Bhagavad Gītā Chapter 6, Verse 8: Krishna to Arjuna — Dhyāna-Yoga
Satisfied by knowledge and the direct experience of it, standing unmoved with senses mastered, treating a clod of earth, a stone, and gold as equal: such a person is rightly called a yogi.
Bhāṣyakāra purports
- Śaṅkaraadvaita
The yogin whose inner instrument (antahkarana) is made content by jnana (scriptural knowledge of truths) and vijnana (direct self-experience of those same truths) stands immovable — kutastha, like an anvil struck but unshaken — because the mind no longer grasps outward. Having subdued the senses, he sees clod, stone, and gold as equally irrelevant to the Self; such a one alone is called yukta, absorbed. Shankara's point: satisfaction here is not emotional warmth but the cessation of the mind's restless seeking — alampratyaya, the verdict 'enough,' which is possible only when scripture-knowledge has become first-person fact.
- Rāmānujaviśiṣṭādvaita
The karma-yogin becomes fit for atma-avalokanam (self-witnessing yoga) when his mind is saturated by jnana — knowledge of the atman's true nature — and vijnana — knowing that nature as categorically unlike (visajatiya) anything prakrti produces.
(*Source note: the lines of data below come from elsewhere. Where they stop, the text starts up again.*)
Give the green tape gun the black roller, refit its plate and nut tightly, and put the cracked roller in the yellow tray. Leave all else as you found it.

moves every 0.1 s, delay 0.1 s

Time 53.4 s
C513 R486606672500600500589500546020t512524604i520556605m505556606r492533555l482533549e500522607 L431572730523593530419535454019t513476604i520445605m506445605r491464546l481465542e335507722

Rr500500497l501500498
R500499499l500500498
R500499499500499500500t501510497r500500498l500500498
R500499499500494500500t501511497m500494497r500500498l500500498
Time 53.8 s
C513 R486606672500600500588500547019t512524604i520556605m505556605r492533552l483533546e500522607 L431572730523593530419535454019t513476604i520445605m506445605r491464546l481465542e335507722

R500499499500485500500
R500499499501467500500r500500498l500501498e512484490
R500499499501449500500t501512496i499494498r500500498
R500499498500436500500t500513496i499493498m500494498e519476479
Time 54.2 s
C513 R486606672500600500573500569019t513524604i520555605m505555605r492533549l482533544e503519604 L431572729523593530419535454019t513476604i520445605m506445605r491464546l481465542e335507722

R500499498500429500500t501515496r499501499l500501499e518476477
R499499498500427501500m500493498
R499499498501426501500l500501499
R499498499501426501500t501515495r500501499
Established in that one undivided consciousness common to all states (deva, human, beast), indifferent to what prakrti offers because he has seen prakrti as simply other, he treats clod and gold with equal purposelessness. Ramanuja specifies this satisfaction as readiness, not arrival: the yukta is now qualified (arha) for full yogabhyasa, not yet at the bhakti-summit.
- Madhvadvaita
Madhva reads jnana as sravanamananam-born knowledge and vijnana as aparoksa-jnana — direct, non-inferential perception of Visnu — citing Shambhu's testimony: 'what arises from hearing and reflection is jnana; vision of Visnu is vijnana.' The yogin whose senses are conquered and whose mind is thus rendered kutastha (like akasa, sky-like, immovable) is thereby installed in full yoga-sampurnata. The crucial Dvaita inflection: the self-conquered state matters because it places Paramatman squarely, unmistakably, in the heart — aparoksa-knowledge of Hari is the actual fruit, not mere equanimity.
- Vallabhaśuddhādvaita
Vallabha compresses sharply: jnana is aupadeshika (received instruction), vijnana is aparoksa-anubhava (direct experience beyond the teacher's words), and when both have saturated the atman, the yogin is not merely stable but superior — vishishyate — even among equally stable persons. The mark of supremacy is sama-buddhi toward the entire spectrum from friend to enemy, from virtue to its opposite; equanimity toward inanimate objects (clod-stone-gold) is given but the real test is sama-buddhi toward persons. Pusti-marga implication: this saturation arrives as Krsna's prasada-grace, not as the practitioner's earned achievement.
- Śrīdharabhakti
Sridhara follows the aupadeshika/aparoksa-anubhava distinction (jnana as instruction, vijnana as direct experience) and draws a crisp chain: saturation of the citta by both makes the mind nirakanksa — free of wanting — which in turn produces nirvikarata (no-modification, kutastha), which in turn produces conquered senses, which in turn produces genuine indifference to clay, stone, and gold as objects, not merely tolerance. Sridhara's precision: the indifference is heyopadeyabuddhi-shunya — the mind has lost the very mechanism that would grade things as to-be-rejected or to-be-acquired. Only then is the yogin rightly called yoga-arudha.
- Madhusūdanaadvaita-bhakti
Madhusudana preserves Shankara's two-tier definition (scriptural knowledge / direct self-appropriation) but adds a middle step: vijnana arises specifically through vicara — inquiry that removes the doubt about scripture's validity — and only thereafter yields aparoksa-karana, direct first-person confirmation. The result is a yogin who is vikarasunya even in the presence of sense-objects — not suppressing reaction but structurally incapable of it — whose senses have been withdrawn from raga-dvesa-driven contact, and who qualifies as a paramahamsa-parivrajaka, a renunciant of supreme non-attachment. The synthesis: bhakti-saturated jnana produces this stability; equanimity toward objects is its exterior sign, not its interior engine.